A possibilidade de pagamento em prestações pode ajudar famílias e empresas que, por dificuldade temporária de tesouraria, não consigam liquidar o valor total de uma só vez. Ainda assim, o mecanismo não deve ser confundido com perdão de dívida. O imposto continua a ser devido e o incumprimento do plano pode ter consequências.
Falhar a primeira prestação pode sair caro
A Autoridade Tributária deixa um aviso claro: se o contribuinte falhar o pagamento da primeira prestação, a certidão de dívida é emitida e é instaurado o processo de execução fiscal. Na prática, isto significa que a situação deixa de estar apenas numa fase de regularização voluntária e passa para um procedimento coercivo.
A execução fiscal pode implicar custos acrescidos, juros, penhoras ou outras medidas de cobrança previstas na lei. Por isso, antes de aceitar ou deixar avançar um plano em prestações, o contribuinte deve confirmar se consegue cumprir os pagamentos dentro dos prazos definidos.

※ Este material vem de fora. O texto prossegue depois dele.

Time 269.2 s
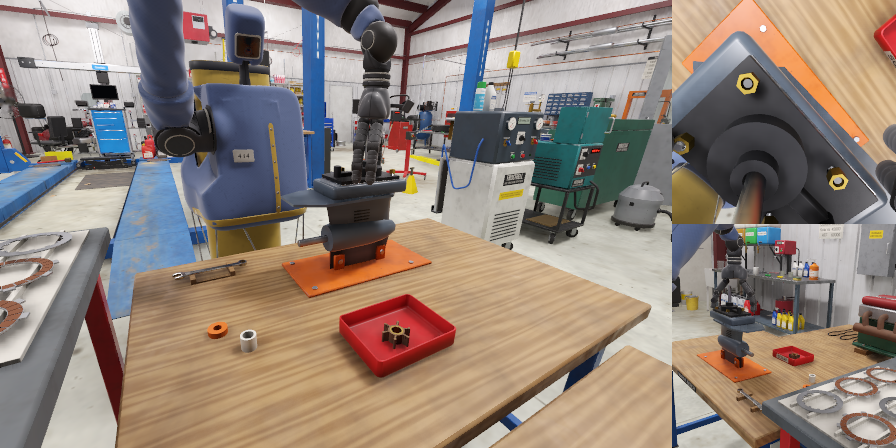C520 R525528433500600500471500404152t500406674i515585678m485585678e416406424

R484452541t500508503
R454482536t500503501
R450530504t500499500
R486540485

IRS continua em fase de processamento
O esclarecimento surge numa altura em que o IRS continua a ser um dos temas fiscais mais acompanhados pelos contribuintes. Segundo o Notícias ao Minuto, o Ministério das Finanças garantiu que o processo de validação das declarações de IRS relativas aos rendimentos de 2025 está a decorrer com normalidade.
Até ao início de junho, a Autoridade Tributária tinha liquidado cerca de 3,2 milhões de declarações de IRS. De acordo com fonte oficial do Ministério das Finanças citada pela Lusa, a liquidação das declarações e o processamento dos reembolsos estavam a decorrer dentro da normalidade.

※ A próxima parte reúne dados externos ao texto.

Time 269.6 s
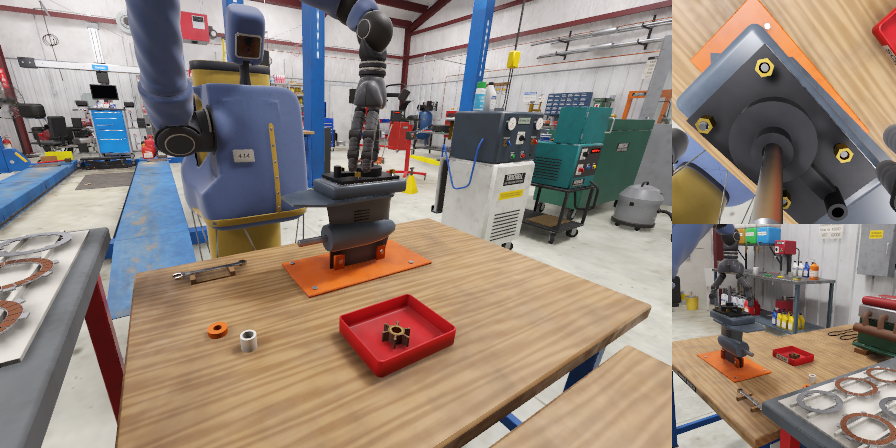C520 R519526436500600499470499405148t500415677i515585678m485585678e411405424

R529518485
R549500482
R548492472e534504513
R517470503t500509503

Mais reembolsos pagos do que no ano anterior
Segundo os dados avançados pelas Finanças, até 3 de junho tinham sido liquidadas mais de 3,2 milhões de declarações, das quais 1.948.160 com reembolso. O número representa mais 209 mil declarações com reembolso face ao mesmo período de 2025.
Até essa data, tinham sido pagos 1.814.589 reembolsos, num montante global superior a 1,7 mil milhões de euros. No ano anterior, a 4 de junho, tinham sido pagos 1.608.797 reembolsos. As Finanças referem ainda que os prazos médios de reembolso estão inferiores aos registados no ano passado. No caso do IRS Automático, o prazo médio situava-se em 11,6 dias, quando na mesma altura do ano anterior rondava os 13 dias.
Contabilistas apontam constrangimentos
Apesar da leitura positiva do Ministério das Finanças, a bastonária da Ordem dos Contabilistas Certificados, Paula Franco, tinha apontado atrasos nas validações de declarações. Em declarações ao programa Conversa Capital, da Antena 1 e do Jornal de Negócios, a responsável referiu que existem milhares de declarações ainda por liquidar, sobretudo fora do universo do IRS Automático.
Segundo Paula Franco, os atrasos causam constrangimentos aos contabilistas, que são frequentemente pressionados pelos clientes para saber se a liquidação já foi concluída. As estatísticas divulgadas pelas Finanças dizem respeito apenas a uma parte dos contribuintes e não esclarecem em detalhe o universo das declarações submetidas pela via normal.
O que deve fazer o contribuinte
Quem recebeu uma nota de cobrança e não consegue pagar o imposto de uma só vez deve consultar a sua situação no Portal das Finanças. Caso pretenda pedir o pagamento em prestações, deve fazê-lo dentro dos prazos previstos. Se não o fizer e cumprir os requisitos, a AT pode criar um plano automático 15 dias após o fim do prazo de pagamento voluntário.
Ainda assim, é essencial acompanhar as notificações e garantir que a primeira prestação é paga dentro do prazo. A regra prática é simples: o pagamento em prestações pode evitar um esforço financeiro imediato maior, mas falhar o plano pode empurrar a dívida para execução fiscal. Para quem tem IRS ou outro imposto por regularizar, o pior caminho é ignorar a notificação.